The Inria Grenoble – Rhône-Alpes research center groups together almost 600 people in 22 research teams and 7 research support departments.

Staff is present on three campuses in Grenoble, in close collaboration with other research and higher education institutions (Université Grenoble Alpes, CNRS, CEA, INRAE, …), but also with key economic players in the area.

Inria Grenoble – Rhône-Alpes is active in the fields of high-performance computing, verification and embedded systems, modeling of the environment at multiple levels, and data science and artificial intelligence. The center is a top-level scientific institute with an extensive network of international collaborations in Europe and the rest of the world.




Doctoral school: MSTII , Université Grenoble Alpes.

Advisor: Jérôme Euzenat and Jérôme David .

Group: The work will be carried out in the mOeX team common to INRIA & LIG . It is related to the MIAI Knowledge communication and evolution chair . mOeX is dedicated to study knowledge evolution through adaptation. It gathers researchers which have taken an active part these past 15 years in the development of the semantic web and more specifically ontology matching and data interlinking.

Place of work: The position is located at INRIA Grenoble Rhône-Alpes , Montbonnot a main computer science research lab, in a stimulating research environment.




Cultural knowledge evolution and multiagent reinforcement learning share some of their prominent features. Putting explicit knowledge at the heart of the reinforcement process may contribute to better explanation and transfer.

Cultural knowledge evolution deals with the evolution of knowledge representation in a group of agents. For that purpose, cooperating agents adapt their knowledge to the situations they are exposed to and the feedback they receive from others. This framework has been considered in the context of evolving natural languages [Steels, 2012]. We have applied it to ontology alignment repair, i.e. the improvement of incorrect alignments [Euzenat, 2017] and ontology evolution [Bourahla et al., 2021]. We have shown that it converges towards successful communication through improving the intrinsic knowledge quality.

Reinforcement learning is a learning mechanism adapting the decision making process for maximising the reward provided by the environment to the actions performed by agents [Sutton and Barto, 1998]. Many multi-agent versions of reinforcement learning have also been proposed depending on the agent attitude (cooperative, competitive) and the task structure (homogeneous, heterogeneous) [Bučoniu et al., 2010].

From an external perspective, the two approaches operate in a similar manner: agents perceive their environment, perform an action, receive reward or punishment, adapt their behaviour in consequence. However, a look into the inner mechanisms reveals important differences: the emphasis on knowledge quality instead of reward maximisation, the lack of probabilistic or even gradual interpretation, and even the absence of explicit choice in action or adaptation. Hence these two knowledge acquisition techniques are close enough to suggest replacing one by the other and different enough to cross-fertilise.
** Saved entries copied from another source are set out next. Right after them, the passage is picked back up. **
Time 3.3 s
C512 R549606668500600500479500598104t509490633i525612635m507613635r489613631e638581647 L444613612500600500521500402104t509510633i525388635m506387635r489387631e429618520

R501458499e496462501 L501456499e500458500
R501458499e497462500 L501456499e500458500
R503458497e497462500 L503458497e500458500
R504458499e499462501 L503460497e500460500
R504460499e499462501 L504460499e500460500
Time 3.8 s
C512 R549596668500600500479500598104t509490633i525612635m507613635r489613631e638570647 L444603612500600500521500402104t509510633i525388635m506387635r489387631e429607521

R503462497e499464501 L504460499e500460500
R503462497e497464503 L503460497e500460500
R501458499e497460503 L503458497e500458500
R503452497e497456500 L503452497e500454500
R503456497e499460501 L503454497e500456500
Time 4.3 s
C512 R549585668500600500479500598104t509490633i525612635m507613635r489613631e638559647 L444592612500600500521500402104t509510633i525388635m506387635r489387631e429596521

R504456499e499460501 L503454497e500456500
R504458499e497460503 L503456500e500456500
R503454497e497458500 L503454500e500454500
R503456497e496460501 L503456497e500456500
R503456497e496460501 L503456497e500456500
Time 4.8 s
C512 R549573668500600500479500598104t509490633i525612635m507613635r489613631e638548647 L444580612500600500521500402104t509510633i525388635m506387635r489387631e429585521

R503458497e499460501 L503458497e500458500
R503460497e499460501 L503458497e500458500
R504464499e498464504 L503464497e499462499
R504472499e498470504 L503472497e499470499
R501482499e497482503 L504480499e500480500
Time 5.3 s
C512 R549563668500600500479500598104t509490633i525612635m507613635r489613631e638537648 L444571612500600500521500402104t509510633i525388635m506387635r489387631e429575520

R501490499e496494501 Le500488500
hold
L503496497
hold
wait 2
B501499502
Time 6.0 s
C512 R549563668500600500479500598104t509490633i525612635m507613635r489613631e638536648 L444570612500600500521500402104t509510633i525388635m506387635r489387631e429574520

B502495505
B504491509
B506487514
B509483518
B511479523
This thesis position aims at further exploring the commonalities and differences between experimental cultural knowledge evolution and reinforcement learning. In particular, its purpose is to study which features of one technique may be fruitful in the context of the other and which may not.

For that purpose, one research direction is the introduction of knowledge-based reinforcement learning. In knowledge-based reinforcement learning, the decision-making process (the choice of the action to be performed) is obtained through accumulated explicit knowledge. Thus the adaptation performed after reward or punishment will have to directly affect this knowledge. This has the advantage that it allows to explain the decisions made by agents. It will also allow for explicit knowledge exchange among them [Leno da Silva et al., 2018].

This promotes a less utilitarian view of knowledge in which the evaluation of the performance of the system has to be disconnected from reward maximisation but to depend on the quality of the acquired knowledge. Of course, these two aspects need to remain related (the acquired knowledge must be relevant to the environment). This separation between knowledge and reward is useful when agents have to change environment or use their knowledge to perform various tasks.

Another use of reinforcement mechanisms relevant to cultural knowledge evolution is related to the motivation for agents to explore unknown knowledge territories [Colas et al., 2019]. By associating an intrinsic reward to the newly acquired knowledge, agents are able to improve the coverage of their knowledge in a way not guided by the environment. Complementing cultural knowledge evolution with exploration motivation, should make agents more active in their understanding of the environment and knowledge acquisition.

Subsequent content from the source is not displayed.